Swarms of Excitement

by | Oct 14, 2021 | 0 comments

Swarm of honeybees
©Janis Maleckis/Dreamstime.com

Bethany could hear the excited voices of her brothers outside the window. It was noon, and lunch was almost ready. Now this?

“What’s going on?” she asked her sister Leah.

“Dad said a neighbor saw a swarm of bees in a tree close to the church house.”

“Seriously?” Without waiting for more details, Bethany rocketed out of the room and down the stairs. She burst out into the warm May sunshine. Her brothers were hastily donning bee suits.

“What shall I do?” she questioned as Justin attempted to strap a hive body onto his bike carrier.

“You bring the bottom board and hive top,” he ordered.

Bethany’s sisters joined her as she grabbed her bike and hurried out the lane.

Bees were still flying thick. “There it is! Look, there is the swarm!” exclaimed Carl. Sure enough, on a cedar branch hung the wiggling, beard-shaped mass of honeybees.

“How are we going to get them down?” was the foremost question. Someone fetched a ladder, along with a pair of clippers. Justin set up the stepladder directly under the swarm while Carl climbed the tree. Justin mounted the ladder and grasped the branch on each side of the bees as Carl pulled the branch down. After a few clips, Justin found himself holding several thousand bees. Ever so carefully, he descended the ladder, trying not to jar the branch.

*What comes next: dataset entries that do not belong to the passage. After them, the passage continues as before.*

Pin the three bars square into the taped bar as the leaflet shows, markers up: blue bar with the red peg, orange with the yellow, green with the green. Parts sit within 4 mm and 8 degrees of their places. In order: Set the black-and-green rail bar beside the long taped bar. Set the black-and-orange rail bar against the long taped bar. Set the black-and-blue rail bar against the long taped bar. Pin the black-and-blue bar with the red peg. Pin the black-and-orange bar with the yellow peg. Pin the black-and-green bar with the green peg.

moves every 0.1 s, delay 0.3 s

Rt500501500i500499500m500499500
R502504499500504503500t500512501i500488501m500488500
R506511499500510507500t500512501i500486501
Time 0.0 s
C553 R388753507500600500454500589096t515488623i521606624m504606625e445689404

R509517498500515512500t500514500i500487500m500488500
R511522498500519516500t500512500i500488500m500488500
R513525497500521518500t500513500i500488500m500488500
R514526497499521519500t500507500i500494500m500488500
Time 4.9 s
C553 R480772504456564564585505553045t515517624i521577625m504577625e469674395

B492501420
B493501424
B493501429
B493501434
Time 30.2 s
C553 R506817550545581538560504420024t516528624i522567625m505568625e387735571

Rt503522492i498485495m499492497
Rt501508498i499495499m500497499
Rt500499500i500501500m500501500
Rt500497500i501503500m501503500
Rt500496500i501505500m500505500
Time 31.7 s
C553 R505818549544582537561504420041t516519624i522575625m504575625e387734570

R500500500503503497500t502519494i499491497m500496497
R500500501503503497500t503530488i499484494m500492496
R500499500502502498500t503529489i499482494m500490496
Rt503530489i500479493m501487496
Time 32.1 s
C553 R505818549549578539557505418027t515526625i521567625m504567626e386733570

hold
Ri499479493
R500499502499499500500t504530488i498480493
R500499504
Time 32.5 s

Everyone breathed a sigh of relief as Justin reached the safety of solid ground. He gently lowered the bees into the waiting hive. Several frames had been removed to accommodate the branch. Carl slid on the heavy hive top, and the bees were caught! The entrance was blocked with tape and cardboard.

“It isn’t guaranteed that the bees will stay,” Justin warned. “The queen could decide she doesn’t like this hive—then they’ll leave.”

The hive was transferred to the shade. There were still a lot of bees flying around. “What will happen to those bees?” asked Elsie. “They can’t get in.”

“After lunch we’ll mix some sugar water and open the hive to remove the branch,” Justin told her. “Those bees will be able to enter the hive then.”

Adrenalin was still spiking when the family sat down to a one o’clock lunch. “I can’t believe how easy it was!” Carl exclaimed. “I have often read of capturing swarms, but I didn’t think we’d actually do it some day.”

“How did it feel to hold all those bees and know what they could do to you if they decided to sting?” Leah asked Justin.

“It gave me an adrenalin rush,” he replied. “I wasn’t worried about getting stung because I was fully suited. Besides, bees rarely sting when they are swarming.”

Bethany finished her lunch and prepared the sugar water. When it was cooled, she poured it into a squirt bottle. The sunshine was pretty warm as the siblings went out to the hive. It didn’t take long to open the hive and remove the branch. Carl liberally sprayed sugar water over the wax foundation in hopes of enticing the bees to start working right away. Justin peeled the tape off the entrance. “Tomorrow we’ll come out and move these to the rest of our hives,” he said.

Before dawn Justin and Carl resituated the new inhabitants. Then everyone went about the day’s work, still marveling at the events of the day before. Twelve o’clock found most of the family still out in the produce field, so Leah and Bethany started getting lunch ready.

Suddenly the boys came flying in the lane, dropping their bikes with a clatter. “The other hive is swarming!”
“Quick!” gasped Carl. “We need to assemble some frames.”

Dinner plates were pushed back as they got out the wax foundations and wooden frames. In their haste, they were all thumbs as they tried to assemble them. Finally the desired number were ready. Grabbing the rest of the paraphernalia, they rushed out to the pond behind the beehives. They had to fight their way through the underbrush to reach it.

Justin climbed up the tree until he was right underneath the swarm. This swarm was quite a bit larger than the previous one. There was nothing like climbing a ladder to retrieve these bees! Bethany situated the hive the best she could on the uneven terrain.

Carl climbed halfway up the tree, and as Justin clipped the branches, he handed them to Carl. The bees had settled on a few different branches, so the swarm was handed down in sections.

This time the girls tried shaking the bees off the branch into the hive. Quite a few of them landed outside the hive.

The boys came down as they were attempting to brush those in with the bee brush.

“Let me try it this way,” Justin said, using his bare hands to scoop up the bees. “It works as long as you don’t pinch them.” He scraped a stinger out of his finger.

Finally, the majority of the bees were in the hive. “Let’s leave the hive in the shade till later this afternoon,” suggested Leah. “We still need to get a hive stand ready.”

Once again lunch was late and punctuated with excited chattering. Two swarms in two days was enough to make anyone tired, they decided.

Later the boys moved the hive up to the others, positioning it beside yesterday’s swarm. Now, if only they stay!